Los pasados días 18, 19 y 20 de marzo, el Instituto Universitario de Integración en la Comunidad (INICO) de la Universidad de Salamanca, celebró en esta ciudad las VII Jornadas Científicas de Investigación sobre Personas con Discapacidad. Estas jornadas, que se celebran cada tres años y en las que se dan cita los mejores especialistas internacionales en la materia, tienen como objetivos fundamentales proporcionar un foro de encuentro y discusión de carácter pluridisciplinar y abierto a los profesionales que trabajan e investigan en el campo de la inclusión educativa, laboral y comunitaria; fomentar el desarrollo y difusión de investigación rigurosa y de calidad sobre la discapacidad, difundir experiencias innovadoras; y facilitar el intercambio y la comunicación entre los profesionales de la atención directa, así como proponer líneas de investigación futura, que permitan acercar el mundo científico y el profesional, con vistas a la innovación y transformación de las prácticas habituales.

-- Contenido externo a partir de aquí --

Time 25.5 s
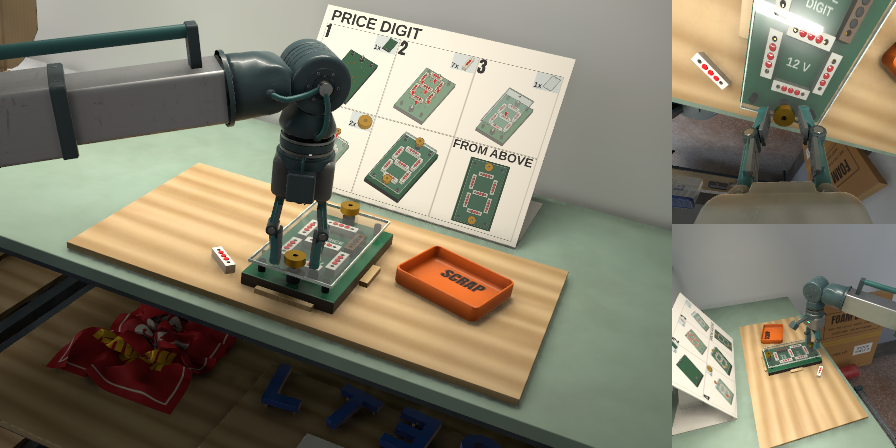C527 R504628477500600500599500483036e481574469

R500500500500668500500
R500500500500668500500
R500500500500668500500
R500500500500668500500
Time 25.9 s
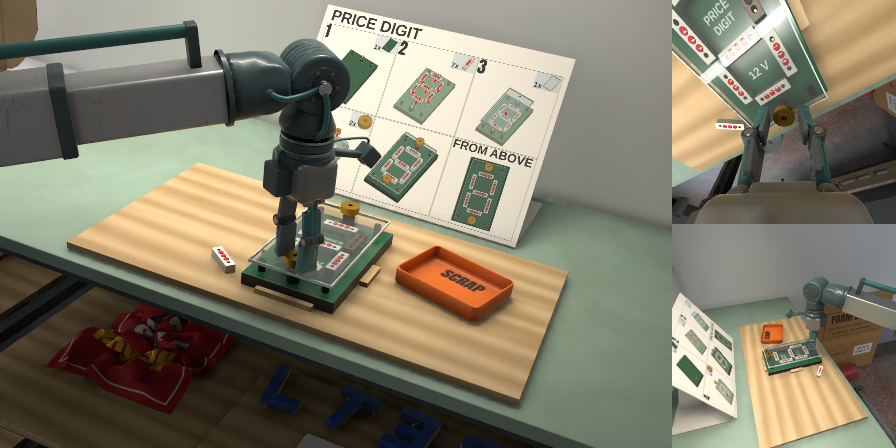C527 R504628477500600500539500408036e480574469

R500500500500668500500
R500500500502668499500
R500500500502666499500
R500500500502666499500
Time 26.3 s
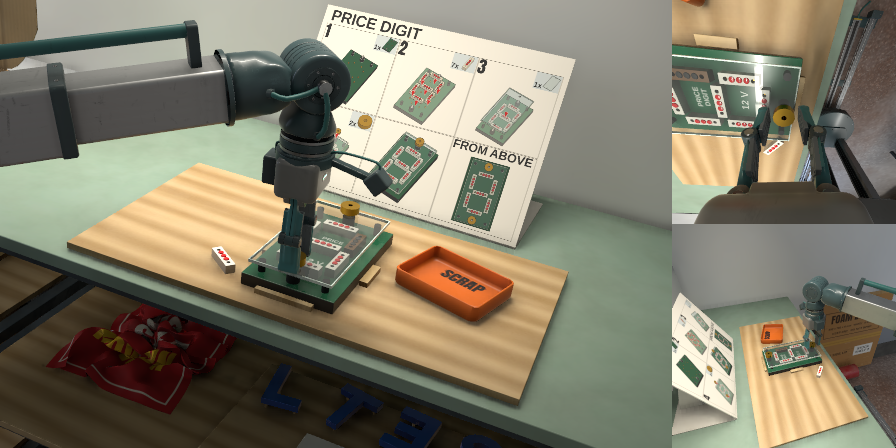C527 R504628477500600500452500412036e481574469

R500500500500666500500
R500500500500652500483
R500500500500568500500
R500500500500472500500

De izquierda a derecha, Alfredo Fierro
(catedrático de Psicología en la Universidad de Málaga),
Miguel Ángel Verdugo (director del INICO)
y Paulino Azúa (director de FEAPS)
Javier Tamarit y Juan José Lacasta,
en un momento de su ponencia
La presencia de FEAPS en esta cita corrió a cargo de Javier Tamarit, Responsable de Calidad de FEAPS y de Juan José Lacasta, Director Técnico de esta organización.

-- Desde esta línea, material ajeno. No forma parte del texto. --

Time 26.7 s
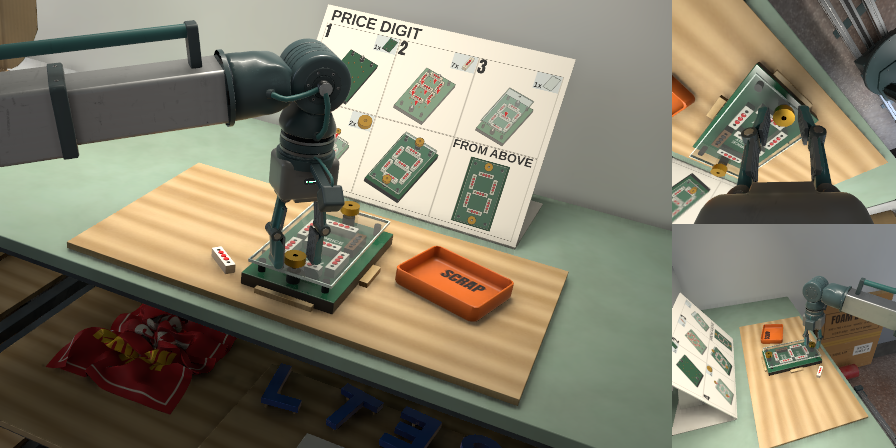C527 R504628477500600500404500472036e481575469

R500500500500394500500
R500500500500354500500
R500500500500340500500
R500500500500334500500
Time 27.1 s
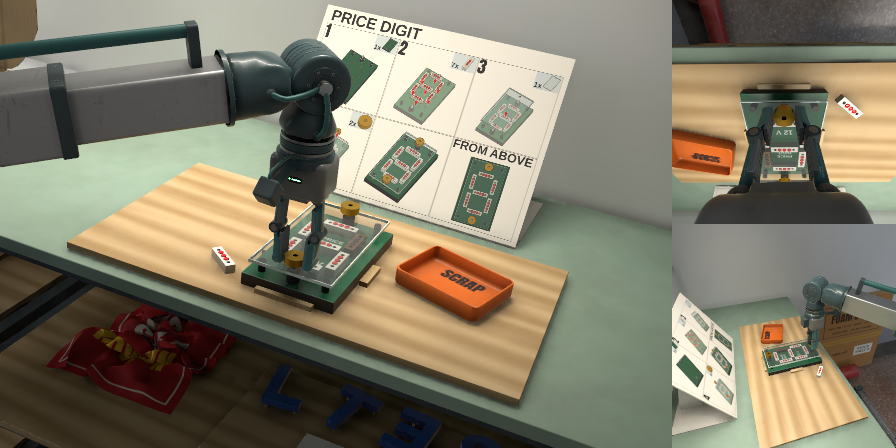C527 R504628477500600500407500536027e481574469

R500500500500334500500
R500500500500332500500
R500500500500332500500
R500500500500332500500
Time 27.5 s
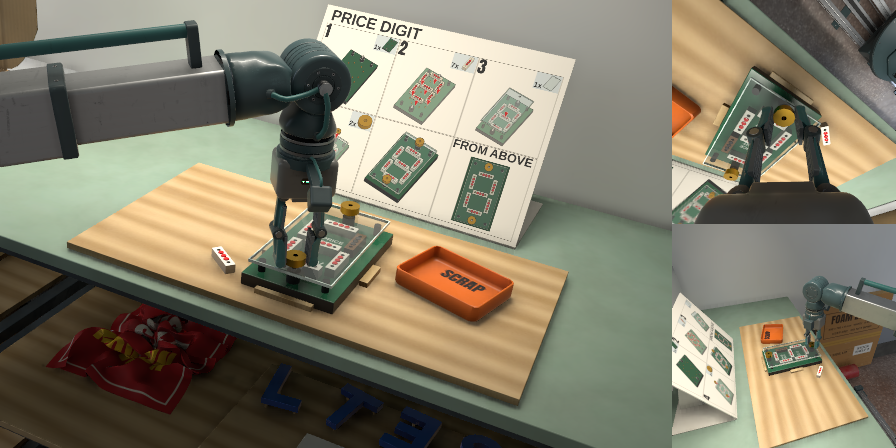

Tamarit habló de cómo la psicología positiva nos introduce a una redefinición de la felicidad, en donde prima la “eudaimonia” frente al “hedonismo”. Éste es un proceso constante en construcción de la vida plena y se centra en lo que realmente merece la pena a los seres humanos. Así, se plantea una fórmula de felicidad en la que la suma de ciudadanía plena y autonomía plena, da como resultado la felicidad de máximos (entendiendo la ciudadanía plena, a su vez, como una suma de autodeterminación, inclusión y derechos). El concepto de “autonomía plena” implica, poder, afecto y respecto. De este modo puede llegarse a esa “felicidad de máximos”, en el sentido de la “eudaimonia”, de lo que habló al comienzo. Este nuevo enfoque nos mueve hacia nuevos roles para psicólogos y profesionales, “es el cambio de la bata a la no bata, de los despachos a entornos naturales”.
Por su parte, el Director Técnico de FEAPS, Juan José Lacasta, centró su intervención en el asociacionismo y del debate profundo en los movimientos asociativos de la tendencia hacia la gestión empresarial, sólo centrada en términos de eficacia. Esta corriente está generando un debate de si hay que activar o no el asociacionismo para que se produzca más calidad de vida. Esta paradoja significa, potenciar la participación, limitarla o eliminarla. Según Lacasta, las asociaciones que se limitan a gestionar centros y servicios sin dinamización asociativa, tienen más riesgo de no defender los derechos de las personas con discapacidad intelectual. Todas las organizaciones del movimiento asociativo deberían orientarse a la persona, son organizaciones donde el aprendizaje cognitivo genera salud organizativa. Ética, participación, construcción compartida de valores, cultura, posicionamientos, compromiso con las demandas del entorno… son algunos de los ingredientes de aquellas entidades basadas en la participación. Son organizaciones, señaló Lacasta, en las que hay más empatía, más sabiduría, más oportunidades de funcionar en red, más sinergias, en definitiva “ser propietarios de proyectos, no tener el rol de consumidores”. Cuanta más participación, más sentido de pertenencia y mejores resultados en la vida de las personas.
En estas jornadas, el INICO hizo un homenaje a Alfredo Fierro y a Paulino Azúa, Director de FEAPS, concediendo a ambos los 2os Premios INICO a la trayectoria profesional, por su dilatada carrera a favor de las personas con discapacidad intelectual y sus familias.